Structured content from old documents

Gone are the days when technical documentation was written in editors like Word or WordPerfect: modern technical documentation is written in small chunks of text (topics) and managed in Component Content Management Systems (CCMSs).

Converting old, unstructured files in a format that is compatible with a CCMS is not straightforward. I can help you plan and execute such a conversion.

Unstructured vs. structured formats

Unstructured formats like PDF or raster images focus on how a document looks like, and little else.

Structured formats like XML or JSON support many more functionalities, for example:

  • semantic tagging: a description of the meaning of content, instead of what content looks like.

  • metadata management: data about your content, including author, audience, applicability to specific products, models, orders, or customers.

  • section hierarchy: an outline of the document chapters, sections, or sub-sections at different levels.

  • filtering and conditional processing: mechanisms to include or exclude chunks of content during a publication.

  • content re-use: the possibility to re-use content across different documents.

  • relationship management: an outline how topics are related or linked to each other and to other documents.

  • Single-source publishing: the possibility to publish the same source content to different outputs (PDF, HTML, JSON, ePUB, etc…).

Unstructured documents have none of these functionalities. They also a poor match for Artificial Intelligence (AI) applications and increase the chance of hallucinations.

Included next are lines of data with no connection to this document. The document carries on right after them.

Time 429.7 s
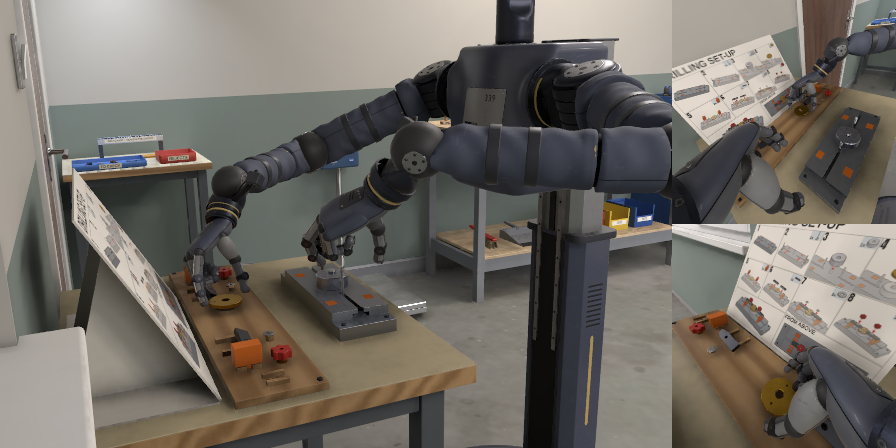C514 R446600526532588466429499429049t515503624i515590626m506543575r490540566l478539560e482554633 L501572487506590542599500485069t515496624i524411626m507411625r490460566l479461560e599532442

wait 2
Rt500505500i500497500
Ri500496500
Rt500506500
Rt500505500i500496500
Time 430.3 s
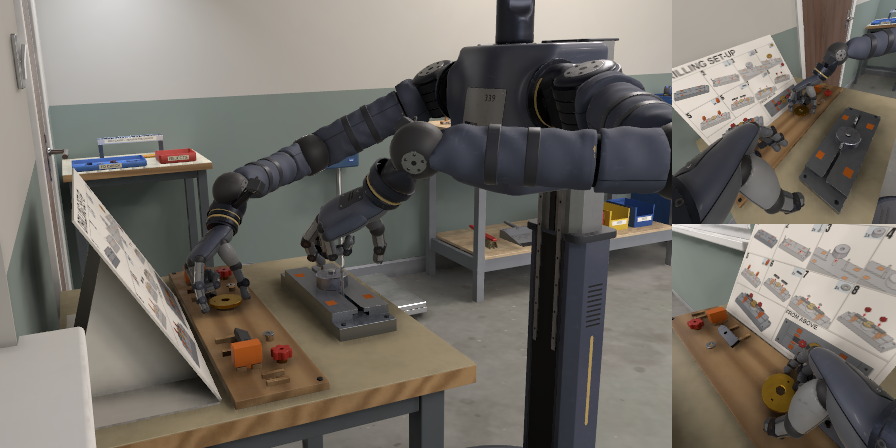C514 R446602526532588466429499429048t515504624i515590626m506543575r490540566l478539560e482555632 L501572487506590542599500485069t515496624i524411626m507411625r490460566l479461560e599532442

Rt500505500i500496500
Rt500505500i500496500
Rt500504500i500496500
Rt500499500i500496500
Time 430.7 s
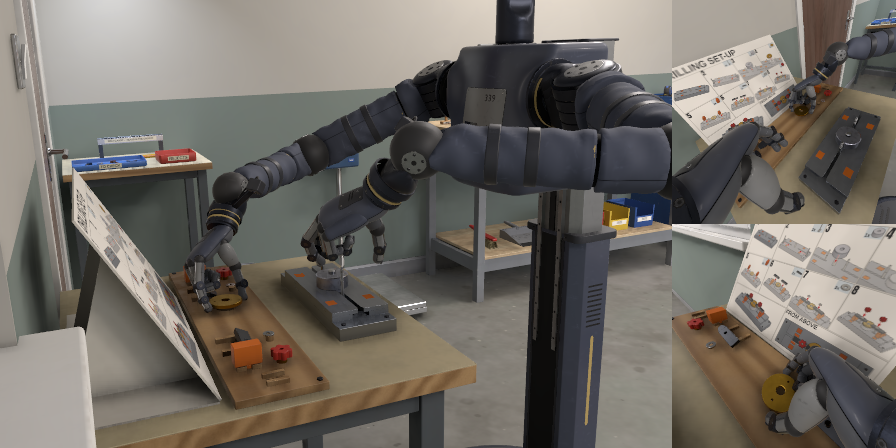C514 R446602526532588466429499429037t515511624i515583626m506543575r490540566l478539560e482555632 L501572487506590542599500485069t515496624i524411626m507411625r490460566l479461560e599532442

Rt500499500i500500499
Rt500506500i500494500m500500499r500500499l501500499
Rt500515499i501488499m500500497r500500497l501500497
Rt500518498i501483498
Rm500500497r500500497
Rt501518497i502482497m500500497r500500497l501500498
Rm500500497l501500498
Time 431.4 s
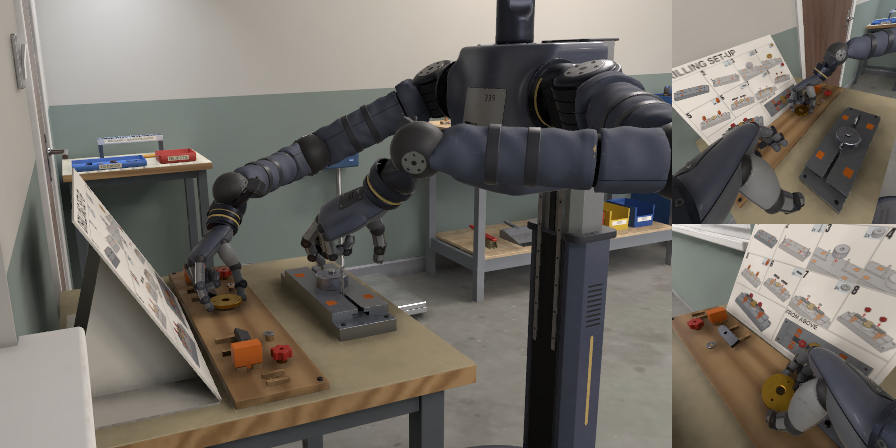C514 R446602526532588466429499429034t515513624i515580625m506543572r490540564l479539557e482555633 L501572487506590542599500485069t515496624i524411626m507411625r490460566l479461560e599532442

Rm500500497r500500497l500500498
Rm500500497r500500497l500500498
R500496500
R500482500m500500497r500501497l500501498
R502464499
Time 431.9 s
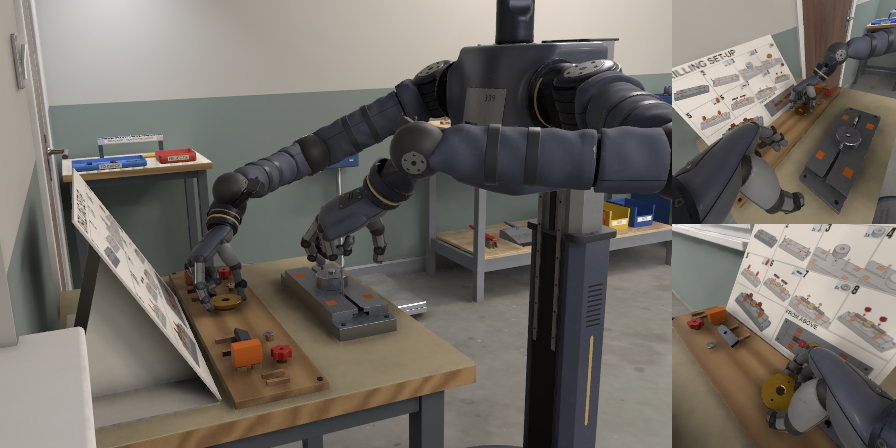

Converting unstructured content

Converting unstructured documents to a structured format is not straightforward: nowhere will you find information about, for example, the hierarchy of sections or the metadata. This information can, however, be recreated thanks to AI models.

I am not talking here of popular, general models like ChatGPT, Claude, or Gemini, but of more specialized software like Mineru or Docling.

These programs can transform OCR-scanned documents or PDFs into Markdown or XML. After some additional clan-up, these formats can in turn be fed into a CCMS.